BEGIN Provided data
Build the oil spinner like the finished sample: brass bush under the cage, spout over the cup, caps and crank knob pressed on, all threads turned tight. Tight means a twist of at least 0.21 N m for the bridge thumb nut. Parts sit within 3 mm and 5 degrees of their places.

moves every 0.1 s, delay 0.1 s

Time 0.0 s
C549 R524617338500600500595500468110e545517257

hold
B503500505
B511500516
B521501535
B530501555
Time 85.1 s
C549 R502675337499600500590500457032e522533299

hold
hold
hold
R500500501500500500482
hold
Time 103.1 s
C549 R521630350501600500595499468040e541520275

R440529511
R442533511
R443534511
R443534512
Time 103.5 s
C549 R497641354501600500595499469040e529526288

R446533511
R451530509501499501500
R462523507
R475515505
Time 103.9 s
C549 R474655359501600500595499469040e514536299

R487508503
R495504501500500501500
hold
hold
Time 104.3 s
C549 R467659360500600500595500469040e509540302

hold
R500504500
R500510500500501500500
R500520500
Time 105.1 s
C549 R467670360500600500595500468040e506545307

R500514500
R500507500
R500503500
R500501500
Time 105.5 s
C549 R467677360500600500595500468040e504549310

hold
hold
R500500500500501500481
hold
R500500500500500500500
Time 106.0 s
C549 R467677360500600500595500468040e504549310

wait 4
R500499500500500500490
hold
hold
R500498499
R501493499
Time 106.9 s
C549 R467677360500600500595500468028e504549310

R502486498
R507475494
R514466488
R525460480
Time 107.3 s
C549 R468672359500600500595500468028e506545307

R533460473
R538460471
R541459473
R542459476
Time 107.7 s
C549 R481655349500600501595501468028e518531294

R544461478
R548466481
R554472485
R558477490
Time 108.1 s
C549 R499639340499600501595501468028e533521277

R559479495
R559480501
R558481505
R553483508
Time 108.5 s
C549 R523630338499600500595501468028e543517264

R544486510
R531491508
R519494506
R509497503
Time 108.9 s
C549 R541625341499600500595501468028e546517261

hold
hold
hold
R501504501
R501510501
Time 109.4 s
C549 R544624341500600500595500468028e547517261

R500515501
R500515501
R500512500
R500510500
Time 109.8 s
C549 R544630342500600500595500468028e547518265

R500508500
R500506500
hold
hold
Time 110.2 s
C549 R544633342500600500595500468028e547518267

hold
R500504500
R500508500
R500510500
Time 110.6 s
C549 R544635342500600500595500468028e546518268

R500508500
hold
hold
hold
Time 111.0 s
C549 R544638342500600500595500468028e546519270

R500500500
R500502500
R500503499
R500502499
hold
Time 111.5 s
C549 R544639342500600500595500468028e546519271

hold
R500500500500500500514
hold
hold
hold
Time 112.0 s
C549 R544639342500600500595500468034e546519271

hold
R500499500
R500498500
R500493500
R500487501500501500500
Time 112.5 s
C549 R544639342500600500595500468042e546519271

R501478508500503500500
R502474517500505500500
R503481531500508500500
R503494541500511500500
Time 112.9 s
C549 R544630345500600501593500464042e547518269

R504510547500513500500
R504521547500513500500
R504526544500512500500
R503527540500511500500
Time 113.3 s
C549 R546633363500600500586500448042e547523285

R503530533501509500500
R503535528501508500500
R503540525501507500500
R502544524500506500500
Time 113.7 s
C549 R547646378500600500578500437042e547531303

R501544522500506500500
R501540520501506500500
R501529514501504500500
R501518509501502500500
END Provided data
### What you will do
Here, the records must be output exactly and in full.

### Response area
Build the oil spinner like the finished sample: brass bush under the cage, spout over the cup, caps and crank knob pressed on, all threads turned tight. Tight means a twist of at least 0.21 N m for the bridge thumb nut. Parts sit within 3 mm and 5 degrees of their places.

moves every 0.1 s, delay 0.1 s

Time 0.0 s
C549 R524617338500600500595500468110e545517257

hold
B503500505
B511500516
B521501535
B530501555
Time 85.1 s
C549 R502675337499600500590500457032e522533299

hold
hold
hold
R500500501500500500482
hold
Time 103.1 s
C549 R521630350501600500595499468040e541520275

R440529511
R442533511
R443534511
R443534512
Time 103.5 s
C549 R497641354501600500595499469040e529526288

R446533511
R451530509501499501500
R462523507
R475515505
Time 103.9 s
C549 R474655359501600500595499469040e514536299

R487508503
R495504501500500501500
hold
hold
Time 104.3 s
C549 R467659360500600500595500469040e509540302

hold
R500504500
R500510500500501500500
R500520500
Time 105.1 s
C549 R467670360500600500595500468040e506545307

R500514500
R500507500
R500503500
R500501500
Time 105.5 s
C549 R467677360500600500595500468040e504549310

hold
hold
R500500500500501500481
hold
R500500500500500500500
Time 106.0 s
C549 R467677360500600500595500468040e504549310

wait 4
R500499500500500500490
hold
hold
R500498499
R501493499
Time 106.9 s
C549 R467677360500600500595500468028e504549310

R502486498
R507475494
R514466488
R525460480
Time 107.3 s
C549 R468672359500600500595500468028e506545307

R533460473
R538460471
R541459473
R542459476
Time 107.7 s
C549 R481655349500600501595501468028e518531294

R544461478
R548466481
R554472485
R558477490
Time 108.1 s
C549 R499639340499600501595501468028e533521277

R559479495
R559480501
R558481505
R553483508
Time 108.5 s
C549 R523630338499600500595501468028e543517264

R544486510
R531491508
R519494506
R509497503
Time 108.9 s
C549 R541625341499600500595501468028e546517261

hold
hold
hold
R501504501
R501510501
Time 109.4 s
C549 R544624341500600500595500468028e547517261

R500515501
R500515501
R500512500
R500510500
Time 109.8 s
C549 R544630342500600500595500468028e547518265

R500508500
R500506500
hold
hold
Time 110.2 s
C549 R544633342500600500595500468028e547518267

hold
R500504500
R500508500
R500510500
Time 110.6 s
C549 R544635342500600500595500468028e546518268

R500508500
hold
hold
hold
Time 111.0 s
C549 R544638342500600500595500468028e546519270

R500500500
R500502500
R500503499
R500502499
hold
Time 111.5 s
C549 R544639342500600500595500468028e546519271

hold
R500500500500500500514
hold
hold
hold
Time 112.0 s
C549 R544639342500600500595500468034e546519271

hold
R500499500
R500498500
R500493500
R500487501500501500500
Time 112.5 s
C549 R544639342500600500595500468042e546519271

R501478508500503500500
R502474517500505500500
R503481531500508500500
R503494541500511500500
Time 112.9 s
C549 R544630345500600501593500464042e547518269

R504510547500513500500
R504521547500513500500
R504526544500512500500
R503527540500511500500
Time 113.3 s
C549 R546633363500600500586500448042e547523285

R503530533501509500500
R503535528501508500500
R503540525501507500500
R502544524500506500500
Time 113.7 s
C549 R547646378500600500578500437042e547531303

R501544522500506500500
R501540520501506500500
R501529514501504500500
R501518509501502500500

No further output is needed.